A late-night sushi order takes me inside a chiaroscuro space at a place called Ra, deep shadows yielding to pools of soft, warm light, all colored by a constellation of red paper lanterns overhead. Even mostly empty, the whole place is a vibe, and I soak up the ambience while I wait for a young waitress who looks Japanese but sounds completely American to grab my order from the kitchen.
A little while later, I take a low-paying order for drive through donuts because the trip will bring me close to home. At the window, the kid working the shop hands me an extra white paper bag of donuts for me.
“What’s this for?” I ask.
“We’re closing in ten minutes, and we were going to have throw those away. I wanted to give them to you instead.”
I thank him, not telling him I’m borderline celiac, because I’ll bring them home for my kids. I used to love it when my dad brought me home things from work. He worked in retail management when I was small, so I’d get the unboxed toys unsupervised children left on the shelves, or the cartoon cardboard displays used to merchandise lunchboxes. Later, when he switched to working in contractor supply, he’d bring home samples of wood paneling that I’d use to build the walls and ceilings of blanket forts. It always made me feel like he cared about me and took the time to think of me, even when he was busy with something else. I hope my own children feel the same way.

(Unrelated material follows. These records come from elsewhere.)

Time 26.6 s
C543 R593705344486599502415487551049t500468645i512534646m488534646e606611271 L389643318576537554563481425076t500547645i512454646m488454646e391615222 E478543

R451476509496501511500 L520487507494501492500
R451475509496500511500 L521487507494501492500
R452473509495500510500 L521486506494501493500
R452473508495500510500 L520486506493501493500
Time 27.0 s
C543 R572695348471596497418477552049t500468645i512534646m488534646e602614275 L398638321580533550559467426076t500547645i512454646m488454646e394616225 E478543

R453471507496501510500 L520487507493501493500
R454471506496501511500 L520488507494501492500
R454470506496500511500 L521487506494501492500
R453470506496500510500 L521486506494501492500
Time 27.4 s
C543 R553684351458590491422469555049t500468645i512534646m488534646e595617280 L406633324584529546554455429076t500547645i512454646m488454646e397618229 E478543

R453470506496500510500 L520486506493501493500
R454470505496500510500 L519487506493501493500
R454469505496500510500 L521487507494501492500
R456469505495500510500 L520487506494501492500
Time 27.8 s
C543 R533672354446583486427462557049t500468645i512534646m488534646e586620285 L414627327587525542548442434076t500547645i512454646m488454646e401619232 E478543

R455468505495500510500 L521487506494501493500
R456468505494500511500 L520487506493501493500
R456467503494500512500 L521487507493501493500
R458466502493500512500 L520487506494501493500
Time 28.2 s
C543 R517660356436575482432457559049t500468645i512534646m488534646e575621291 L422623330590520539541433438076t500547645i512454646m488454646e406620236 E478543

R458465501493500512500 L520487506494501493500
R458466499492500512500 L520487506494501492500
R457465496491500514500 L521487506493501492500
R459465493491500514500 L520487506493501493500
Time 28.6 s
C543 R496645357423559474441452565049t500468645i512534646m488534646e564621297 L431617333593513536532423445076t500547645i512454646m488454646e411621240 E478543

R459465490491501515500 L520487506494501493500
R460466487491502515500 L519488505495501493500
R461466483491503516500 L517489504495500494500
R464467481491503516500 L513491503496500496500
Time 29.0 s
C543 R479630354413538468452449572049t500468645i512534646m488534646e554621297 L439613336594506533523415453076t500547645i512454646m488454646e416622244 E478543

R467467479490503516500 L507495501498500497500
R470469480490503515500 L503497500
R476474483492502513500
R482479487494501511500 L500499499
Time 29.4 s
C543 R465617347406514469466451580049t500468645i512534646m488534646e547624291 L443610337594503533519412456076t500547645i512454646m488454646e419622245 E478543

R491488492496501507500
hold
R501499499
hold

The donuts are for someone in a trailer park. To get to their trailer, however, I have to weave my way through a rowdy crowd having a large outdoor barbecue. It’s a Mexican party, with the mariachi music and delicious-smelling food to match. It’s the kind of get together that can be a ton of fun if you’re ever lucky enough to be invited. Not even a language barrier can get in the way of a few shared cervezas and some carne asada cooked over smoky mesquite wood under an old iron grate propped up on some cinderblocks. Half a dozen young boys of various ages are playing wiffleball by streetlight in the little one-lane street that winds through the trailers, and they dutifully get out of the way as I carefully drive on through.
I’m about five miles from home, closing in on 10PM, and my 8-year-old daughter has called and told me again she can’t sleep when I’m gone. I start making my way back, declining several lowball offers for a few last deliveries before finally giving up and going offline.
I can tell that my time doing this gig is coming to an end. I plugged some financial holes with it and had some fun, but it’s just not quite enough to make it worth it for me. At this point, the greatest value in the work is the way it feeds me the textures and colors and faces of the city for later use. When I’m out driving, I can’t stop seeing and feeling things that have me thinking about being back at my keyboard, writing.
It’s where I belong. It’s where I was meant to be.
Bro, that’s your first chapter in a novel about a door dash driver who discovers a shady underbelly in Arizona, keep the vulnerability too, it’s a great piece of writing
Thanks for sharing the textures of the city Steve; there is something very liminal and unique about a Phoenix summer evening.